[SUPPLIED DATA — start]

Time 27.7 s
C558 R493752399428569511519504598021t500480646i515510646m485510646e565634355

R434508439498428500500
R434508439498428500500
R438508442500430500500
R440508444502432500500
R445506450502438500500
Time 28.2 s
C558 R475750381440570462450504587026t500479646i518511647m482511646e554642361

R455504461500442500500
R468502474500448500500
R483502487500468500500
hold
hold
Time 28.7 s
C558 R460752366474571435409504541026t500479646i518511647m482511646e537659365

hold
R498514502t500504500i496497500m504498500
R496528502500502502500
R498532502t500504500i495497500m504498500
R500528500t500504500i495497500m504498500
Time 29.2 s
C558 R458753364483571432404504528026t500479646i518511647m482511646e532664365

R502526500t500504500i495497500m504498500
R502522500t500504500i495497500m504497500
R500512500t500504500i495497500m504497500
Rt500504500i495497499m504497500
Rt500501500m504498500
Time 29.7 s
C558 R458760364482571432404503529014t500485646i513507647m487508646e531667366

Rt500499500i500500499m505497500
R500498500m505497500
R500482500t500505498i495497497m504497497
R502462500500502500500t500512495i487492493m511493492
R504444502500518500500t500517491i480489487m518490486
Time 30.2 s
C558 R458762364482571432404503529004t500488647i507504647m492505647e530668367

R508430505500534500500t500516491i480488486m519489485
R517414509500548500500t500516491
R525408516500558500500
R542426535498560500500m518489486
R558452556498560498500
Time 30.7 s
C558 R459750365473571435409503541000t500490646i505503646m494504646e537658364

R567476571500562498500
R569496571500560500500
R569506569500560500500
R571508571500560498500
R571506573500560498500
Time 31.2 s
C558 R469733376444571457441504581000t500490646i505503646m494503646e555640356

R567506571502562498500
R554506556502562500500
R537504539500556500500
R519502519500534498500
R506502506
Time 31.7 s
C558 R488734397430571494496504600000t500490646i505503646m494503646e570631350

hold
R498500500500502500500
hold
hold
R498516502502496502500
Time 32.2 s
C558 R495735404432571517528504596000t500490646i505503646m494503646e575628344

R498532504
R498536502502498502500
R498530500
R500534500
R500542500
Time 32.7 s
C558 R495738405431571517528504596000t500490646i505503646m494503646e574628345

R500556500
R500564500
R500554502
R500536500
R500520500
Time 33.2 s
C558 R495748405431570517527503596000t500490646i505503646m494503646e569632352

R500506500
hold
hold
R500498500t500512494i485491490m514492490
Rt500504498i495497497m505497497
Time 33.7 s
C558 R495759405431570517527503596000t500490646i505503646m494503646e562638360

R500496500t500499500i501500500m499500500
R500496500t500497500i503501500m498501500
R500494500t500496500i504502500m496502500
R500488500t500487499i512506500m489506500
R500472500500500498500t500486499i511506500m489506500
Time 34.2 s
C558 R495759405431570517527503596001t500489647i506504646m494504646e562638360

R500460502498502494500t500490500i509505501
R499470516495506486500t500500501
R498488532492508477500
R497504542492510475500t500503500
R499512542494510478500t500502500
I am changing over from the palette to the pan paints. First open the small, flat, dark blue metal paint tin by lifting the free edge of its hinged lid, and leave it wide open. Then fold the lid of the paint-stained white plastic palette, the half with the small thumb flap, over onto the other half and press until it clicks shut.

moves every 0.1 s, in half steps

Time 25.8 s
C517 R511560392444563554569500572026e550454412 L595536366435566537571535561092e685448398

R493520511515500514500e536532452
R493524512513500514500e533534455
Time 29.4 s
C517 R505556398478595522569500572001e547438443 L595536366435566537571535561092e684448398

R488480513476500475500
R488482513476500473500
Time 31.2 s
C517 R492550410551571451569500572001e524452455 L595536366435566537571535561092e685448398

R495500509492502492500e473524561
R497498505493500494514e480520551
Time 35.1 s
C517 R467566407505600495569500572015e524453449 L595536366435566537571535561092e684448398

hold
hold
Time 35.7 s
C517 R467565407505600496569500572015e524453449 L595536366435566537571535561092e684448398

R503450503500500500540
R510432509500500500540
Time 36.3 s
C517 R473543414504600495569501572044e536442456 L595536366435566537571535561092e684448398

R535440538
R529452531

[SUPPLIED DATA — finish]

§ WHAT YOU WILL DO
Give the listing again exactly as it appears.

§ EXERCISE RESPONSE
Time 27.7 s
C558 R493752399428569511519504598021t500480646i515510646m485510646e565634355

R434508439498428500500
R434508439498428500500
R438508442500430500500
R440508444502432500500
R445506450502438500500
Time 28.2 s
C558 R475750381440570462450504587026t500479646i518511647m482511646e554642361

R455504461500442500500
R468502474500448500500
R483502487500468500500
hold
hold
Time 28.7 s
C558 R460752366474571435409504541026t500479646i518511647m482511646e537659365

hold
R498514502t500504500i496497500m504498500
R496528502500502502500
R498532502t500504500i495497500m504498500
R500528500t500504500i495497500m504498500
Time 29.2 s
C558 R458753364483571432404504528026t500479646i518511647m482511646e532664365

R502526500t500504500i495497500m504498500
R502522500t500504500i495497500m504497500
R500512500t500504500i495497500m504497500
Rt500504500i495497499m504497500
Rt500501500m504498500
Time 29.7 s
C558 R458760364482571432404503529014t500485646i513507647m487508646e531667366

Rt500499500i500500499m505497500
R500498500m505497500
R500482500t500505498i495497497m504497497
R502462500500502500500t500512495i487492493m511493492
R504444502500518500500t500517491i480489487m518490486
Time 30.2 s
C558 R458762364482571432404503529004t500488647i507504647m492505647e530668367

R508430505500534500500t500516491i480488486m519489485
R517414509500548500500t500516491
R525408516500558500500
R542426535498560500500m518489486
R558452556498560498500
Time 30.7 s
C558 R459750365473571435409503541000t500490646i505503646m494504646e537658364

R567476571500562498500
R569496571500560500500
R569506569500560500500
R571508571500560498500
R571506573500560498500
Time 31.2 s
C558 R469733376444571457441504581000t500490646i505503646m494503646e555640356

R567506571502562498500
R554506556502562500500
R537504539500556500500
R519502519500534498500
R506502506
Time 31.7 s
C558 R488734397430571494496504600000t500490646i505503646m494503646e570631350

hold
R498500500500502500500
hold
hold
R498516502502496502500
Time 32.2 s
C558 R495735404432571517528504596000t500490646i505503646m494503646e575628344

R498532504
R498536502502498502500
R498530500
R500534500
R500542500
Time 32.7 s
C558 R495738405431571517528504596000t500490646i505503646m494503646e574628345

R500556500
R500564500
R500554502
R500536500
R500520500
Time 33.2 s
C558 R495748405431570517527503596000t500490646i505503646m494503646e569632352

R500506500
hold
hold
R500498500t500512494i485491490m514492490
Rt500504498i495497497m505497497
Time 33.7 s
C558 R495759405431570517527503596000t500490646i505503646m494503646e562638360

R500496500t500499500i501500500m499500500
R500496500t500497500i503501500m498501500
R500494500t500496500i504502500m496502500
R500488500t500487499i512506500m489506500
R500472500500500498500t500486499i511506500m489506500
Time 34.2 s
C558 R495759405431570517527503596001t500489647i506504646m494504646e562638360

R500460502498502494500t500490500i509505501
R499470516495506486500t500500501
R498488532492508477500
R497504542492510475500t500503500
R499512542494510478500t500502500
I am changing over from the palette to the pan paints. First open the small, flat, dark blue metal paint tin by lifting the free edge of its hinged lid, and leave it wide open. Then fold the lid of the paint-stained white plastic palette, the half with the small thumb flap, over onto the other half and press until it clicks shut.

moves every 0.1 s, in half steps

Time 25.8 s
C517 R511560392444563554569500572026e550454412 L595536366435566537571535561092e685448398

R493520511515500514500e536532452
R493524512513500514500e533534455
Time 29.4 s
C517 R505556398478595522569500572001e547438443 L595536366435566537571535561092e684448398

R488480513476500475500
R488482513476500473500
Time 31.2 s
C517 R492550410551571451569500572001e524452455 L595536366435566537571535561092e685448398

R495500509492502492500e473524561
R497498505493500494514e480520551
Time 35.1 s
C517 R467566407505600495569500572015e524453449 L595536366435566537571535561092e684448398

hold
hold
Time 35.7 s
C517 R467565407505600496569500572015e524453449 L595536366435566537571535561092e684448398

R503450503500500500540
R510432509500500500540
Time 36.3 s
C517 R473543414504600495569501572044e536442456 L595536366435566537571535561092e684448398

R535440538
R529452531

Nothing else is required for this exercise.